Comment, en quelques lignes aussi bien senties que possibles, résumer, éplucher, critiquer un tel texte, sans en faire un fastidieux décalque mais sans le trahir non plus ?
Car
Nu dans ton bain face à l'abîme est, c'est même son sous-titre, un MANIFESTE LITTÉRAIRE, c'est à dire cette forme assez singulière (et relativement rare dans l'histoire) d'oeuvre, souvent assez brève, généralement très polémique et engagée, une profession de foi tachant d'exprimer une position forte, se voulant souvent irrécusable, une prise de position inévitable (au moins pour son auteur). Dans une certaine mesure, c'est aussi un Cri !
En l'occurrence,
Lars Iyer, universitaire, philosophe, essayiste et romancier nous annonce (une fois encore, aurait-on envie de lui rétorquer. Sauf qu'en ces quelques quarante pages, notre philosophe fait mouche à plusieurs reprises) que la Littérature est morte.

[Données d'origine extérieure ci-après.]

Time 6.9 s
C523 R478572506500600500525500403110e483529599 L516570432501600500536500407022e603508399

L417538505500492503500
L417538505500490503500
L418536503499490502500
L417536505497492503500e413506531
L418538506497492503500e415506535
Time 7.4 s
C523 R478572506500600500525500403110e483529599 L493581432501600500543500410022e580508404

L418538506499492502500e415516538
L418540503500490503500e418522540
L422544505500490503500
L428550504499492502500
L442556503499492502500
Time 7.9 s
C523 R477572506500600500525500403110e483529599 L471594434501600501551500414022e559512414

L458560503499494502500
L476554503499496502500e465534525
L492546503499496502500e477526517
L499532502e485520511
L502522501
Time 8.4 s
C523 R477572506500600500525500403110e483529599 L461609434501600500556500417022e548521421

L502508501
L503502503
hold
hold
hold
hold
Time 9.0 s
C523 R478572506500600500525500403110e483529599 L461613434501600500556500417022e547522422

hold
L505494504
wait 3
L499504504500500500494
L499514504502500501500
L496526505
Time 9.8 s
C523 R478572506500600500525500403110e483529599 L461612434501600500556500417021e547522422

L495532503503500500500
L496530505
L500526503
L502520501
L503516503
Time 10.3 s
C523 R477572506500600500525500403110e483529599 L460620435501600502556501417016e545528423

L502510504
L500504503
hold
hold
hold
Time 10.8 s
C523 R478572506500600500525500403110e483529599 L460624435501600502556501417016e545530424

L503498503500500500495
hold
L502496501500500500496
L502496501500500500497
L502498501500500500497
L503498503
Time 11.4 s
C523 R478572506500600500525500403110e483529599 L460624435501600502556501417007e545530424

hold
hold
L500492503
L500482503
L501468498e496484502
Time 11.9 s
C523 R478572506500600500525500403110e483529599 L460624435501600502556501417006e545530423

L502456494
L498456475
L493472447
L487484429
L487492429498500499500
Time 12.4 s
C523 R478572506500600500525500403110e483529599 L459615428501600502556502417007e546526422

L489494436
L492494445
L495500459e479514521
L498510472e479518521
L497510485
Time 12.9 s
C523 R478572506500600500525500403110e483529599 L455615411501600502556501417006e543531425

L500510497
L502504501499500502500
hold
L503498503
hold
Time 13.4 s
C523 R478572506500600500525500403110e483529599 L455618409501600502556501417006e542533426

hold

Dans une style d'une limpidité et d'une efficacité rares, Iyer nous conte donc comment ce fait put être possible, de l'écrivain de jadis, quasi divinisé, assénant son génie, ses prophéties littéraires du "haut de la montagne" * jusqu'à l'émergence de tout un peuple d'écrivaillons, blogueurs, auteurs au petit pied, logographes insatiables de phrases creuses, de célébrité et d'argent plus ou moins facile.
Puis, à la manière d'un chirurgien, il nous explique comment ce que nous nommons encore du nom sacré de Littérature est devenu un "Cadavre fantoche" *. Poursuivant, il passe de la description théorique à l'étude de trois cas pratiques, exemples parfaits et complémentaires, selon Iyer, d'oeuvres ayant pris fait et cause pour cette mort, décidant même d'affronter son décès non sans talents mais décidément "Malades de Littérature" *.
Enfin, parce qu'à a fin des fins, lorsque le gratte-papier ayant admis ne jamais pouvoir devenir un Auteur, à la manière ancienne, se sera remis à "écrire à la veillée" *, il ne restera plus qu'à découvrir "le dernier os inviolé", après que tous les charognards auront fini de se nourrir de la bête morte.
Aussi étrange que cela puisse paraître, cet espèce de coup de grâce fait à la Littérature -telle qu'on pouvait la concevoir jusque dans les années 60, et qui aurait survécu dans les esprits jusqu'aujourd'hui, mais plus par habitude et facilité que selon un principe d'efficience- n'est pas absolument pessimiste. Certes, on sent un vrai regret sous la plume de l'essayiste, d'avoir la certitude que des oeuvres de la portée uasi révolutionnaire ET désespérée d'un
Rimbaud, d'un
Hamsun, d'un Walser, d'un Bataille, d'un Kafka ou de quelques autres ne pourront plus advenir. On comprend son énervement à cette surmultiplication de textes (d'ici peu, il y aura eu plus de livres créés par l'homme que d'être humains ayant jamais foulé cette terre), à cette facilité trompeuse d'avoir accès à tous ces titres, n'importe où, n'importe quand, de pouvoir s'instituer écrivain après avoir tracé quelques mots sur un blog, à cette "légion d'idiots -nous tous", à cette multiplication des "niches", à cette quasi disparition de l'Auteur qui s'insurge, qui risque sa peau, qui est dedans et en-dehors à la fois, constatant qu'aujourd'hui la célébrité, éphémère, d'un prosateur et de ses livres tient plus au nombre d'exemplaires vendus qu'à la qualité véritable de ce qu'il a pondu, tandis que la Littérature ne vaut désormais plus rien, aussi sens figuré comme au sens économique, etc, etc, etc.
Il regrette sans nul doute, avec un art consommé de la formule et du cynisme, que tout cela soit ainsi au détriment de ce qui ce fut. Pourtant, ici et là, on devine que
Lars Iyer n'est pas aussi déprimé que cela pourrait sembler de prime abord. Parce qu'il y a cet "os inviolé" d'où surgira, peut-être, quelque chose de totalement autre que ce que nous avons connu en des temps -supposément ?- meilleurs.
Que l'on accepte ou pas les thèse de l'auteur, que l'on soit en accord total ou en profond désaccord avec lui, ce court mais vivifiant -comme un gros coup de vent de nord-est- Manifeste ne laisse pas de nous obliger à réfléchir sur ce qu'est, ou pas, la Littérature. Sur ce que nous attendons -ce que nous sommes en droit d'attendre- encore d'elle, pour peu que nous la déclarions toujours vivante, pour nous-même ou pour nos société "post-modernes", telles que survolées par
Lars Iyer.
* les mots entre guillemets et suivi d'une astérisque sont les titres des courts chapitres du texte.